Physical Sciences of Imaging in the Biomedical Sciences CDT
Thesis project - "Single-molecule methods for visualizing protein-DNA interactions"
Dr Rob Neely, School of Chemistry
Dr Iain Styles, School of Computer Science
Professor Stephen Busby, School of Biosciences
This project will investigate the binding and diffusion of DNA binding proteins on single DNA molecules, by developing novel single molecule methods for visualising the DNA sequence in tandem with the proteins that bind to it.
DNA binding proteins that bind to specific regions of DNA do so with remarkable accuracy and speed which forms the foundation for all genetic processes, including in particular transcriptional regulation.
The Diffusion Problem
In fact DNA binding proteins are able to bind far more rapidly to their target sequences than predicted by random diffusion alone.1 Hence the search for the target sequence is said to proceed by ‘facilitated diffusion’, where the protein binds randomly to a non-specific site on the DNA and then uses the DNA to direct its subsequent search. A number of mechanisms have been elucidated, including: one-dimensional sliding or hopping along the DNA; jumping, along the DNA or across DNA strands; and intersegmental transfer involving ‘stepping’ across loops formed in the DNA.
The facilitated diffusion of DNA binding proteins has been well characterised from a theoretical perspective, but many aspects are yet to be examined experimentally. Single molecule techniques provide an ideal way to examine the diffusion of DNA binding proteins and address these questions. Specifically-labelled DNA which allows for sequence specificity has not been used in previous experiments, whilst the stretched molecules of naked DNA that have been used also do not accurately reflect the complex nature of native DNA. It is these sort of imaging challenges that will be addressed by applying novel labelling methods.
As well as the diffusion of DNA-binding proteins it has been shown that transcription is controlled by the structure and location of the genomic DNA. It particular it has been shown by groups in Birmingham that the location of a gene on the E. coli genome will affect its expression2 and that certain locations in the cell may favour gene expression.3 Single molecule techniques can be used to investigate the relationship between DNA binding proteins and the structure and location of DNA during gene regulation.

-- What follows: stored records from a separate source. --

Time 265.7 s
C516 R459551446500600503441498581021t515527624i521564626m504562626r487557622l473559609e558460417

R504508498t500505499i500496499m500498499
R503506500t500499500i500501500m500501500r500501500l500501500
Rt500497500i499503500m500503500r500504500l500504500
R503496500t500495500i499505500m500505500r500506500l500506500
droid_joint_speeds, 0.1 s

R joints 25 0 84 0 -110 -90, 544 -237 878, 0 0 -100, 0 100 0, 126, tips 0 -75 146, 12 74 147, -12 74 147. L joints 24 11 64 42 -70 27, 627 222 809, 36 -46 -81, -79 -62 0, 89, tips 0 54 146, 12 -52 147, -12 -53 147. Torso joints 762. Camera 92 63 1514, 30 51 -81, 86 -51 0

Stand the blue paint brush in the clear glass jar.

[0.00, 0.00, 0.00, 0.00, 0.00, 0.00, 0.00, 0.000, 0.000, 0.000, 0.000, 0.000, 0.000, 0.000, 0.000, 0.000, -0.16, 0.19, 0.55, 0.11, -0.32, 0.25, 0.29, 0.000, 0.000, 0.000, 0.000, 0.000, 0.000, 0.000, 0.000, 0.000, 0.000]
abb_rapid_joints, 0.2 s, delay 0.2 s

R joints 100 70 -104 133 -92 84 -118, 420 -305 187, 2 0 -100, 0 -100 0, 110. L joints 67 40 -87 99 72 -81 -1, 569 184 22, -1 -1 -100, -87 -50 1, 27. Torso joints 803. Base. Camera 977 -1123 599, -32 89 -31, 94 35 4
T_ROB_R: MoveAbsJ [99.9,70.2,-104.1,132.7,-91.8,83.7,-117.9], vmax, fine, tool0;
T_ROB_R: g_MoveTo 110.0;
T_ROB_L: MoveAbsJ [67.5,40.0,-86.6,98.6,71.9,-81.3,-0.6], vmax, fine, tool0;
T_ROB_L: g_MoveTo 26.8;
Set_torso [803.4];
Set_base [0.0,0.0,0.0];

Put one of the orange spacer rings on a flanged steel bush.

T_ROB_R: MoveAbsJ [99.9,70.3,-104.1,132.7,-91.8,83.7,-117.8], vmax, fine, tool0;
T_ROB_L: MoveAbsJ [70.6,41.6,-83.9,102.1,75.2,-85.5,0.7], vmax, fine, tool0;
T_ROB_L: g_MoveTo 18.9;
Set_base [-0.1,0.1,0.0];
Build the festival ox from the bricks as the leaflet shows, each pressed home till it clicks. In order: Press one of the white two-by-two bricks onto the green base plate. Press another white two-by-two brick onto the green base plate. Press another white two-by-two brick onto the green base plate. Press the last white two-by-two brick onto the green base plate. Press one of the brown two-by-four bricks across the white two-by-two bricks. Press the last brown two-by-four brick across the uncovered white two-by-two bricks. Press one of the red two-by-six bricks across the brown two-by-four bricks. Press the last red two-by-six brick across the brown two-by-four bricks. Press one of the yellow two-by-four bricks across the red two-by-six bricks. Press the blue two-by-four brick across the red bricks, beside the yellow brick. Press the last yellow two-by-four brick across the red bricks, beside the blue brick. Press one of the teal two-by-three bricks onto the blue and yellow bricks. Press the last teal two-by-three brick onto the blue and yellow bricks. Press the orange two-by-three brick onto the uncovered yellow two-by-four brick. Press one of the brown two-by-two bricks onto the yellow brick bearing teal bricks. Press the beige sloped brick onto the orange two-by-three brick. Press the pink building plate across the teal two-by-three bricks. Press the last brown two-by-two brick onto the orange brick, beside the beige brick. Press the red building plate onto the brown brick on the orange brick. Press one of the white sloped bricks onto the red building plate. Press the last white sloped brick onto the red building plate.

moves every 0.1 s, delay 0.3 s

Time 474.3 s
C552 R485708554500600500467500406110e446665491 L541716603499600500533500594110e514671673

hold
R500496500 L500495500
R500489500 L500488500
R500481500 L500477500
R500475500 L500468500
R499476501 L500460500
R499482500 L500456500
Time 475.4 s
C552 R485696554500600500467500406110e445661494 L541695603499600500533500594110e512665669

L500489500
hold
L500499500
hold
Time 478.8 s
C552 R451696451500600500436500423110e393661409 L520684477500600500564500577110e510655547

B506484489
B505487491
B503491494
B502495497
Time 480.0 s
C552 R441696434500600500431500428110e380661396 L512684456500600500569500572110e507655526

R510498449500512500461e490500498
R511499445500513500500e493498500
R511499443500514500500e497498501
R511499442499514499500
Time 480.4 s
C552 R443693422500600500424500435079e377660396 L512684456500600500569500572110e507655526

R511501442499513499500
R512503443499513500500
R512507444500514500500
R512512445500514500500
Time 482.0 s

Single molecule imaging experiments to date have had a number of issues which this project aims to overcome. DNA methyltransferases can be used to label DNA sequence-specifically with, for instance, fluorescent probes. This is a novel technology which allows DNA to be targeted without damage, with high efficiency, and crucially allows sequence context.4 This will allow direct visualisation of the DNA sequence to investigate DNA binding proteins at the single molecule level.
This project will aim to use DNA methyltransferase-directed in both static experiments, such as mapping DNA and the location of bound proteins, and dynamic experiments, imaging the DNA in vitro, by using microfluidics to examine the diffusion and binding of proteins to tethered DNA, or in vivo, by inserting labelled DNA back into cells and imaging.
- Berg, O. G. & von Hippel, P. H. Diffusion-controlled macromolecular interactions. Ann. Rev. Biophys. Bio, 14, 131-160 (1985).
- Bryant, J. A., Sellars, L. E., Busby, S. J. W. & Lee, D. J. Chromosome position effects on gene expression in Escherichia coli K-12. Nucleic Acids Res., 42, 11383-11392 (2014).
- Sanchez-Romero, M. A., Lee, D. J., Sanchez-Moran E. & Busby, S. J. W. Location and dynamics of an active promoter in Escherichia coli K-12.Biochem. J., 441, 481-485 (2012).
- Vranken, C., Deen, J., Dirix, L., Stakenborg, T., Dehaen, W., Leen, V., Hofkens, J. & Neely, R. K. Super-resolution optical DNA mapping via DNA methyltransferase-directed click chemistry. Nucleic Acids Res., 42, e50 (2014).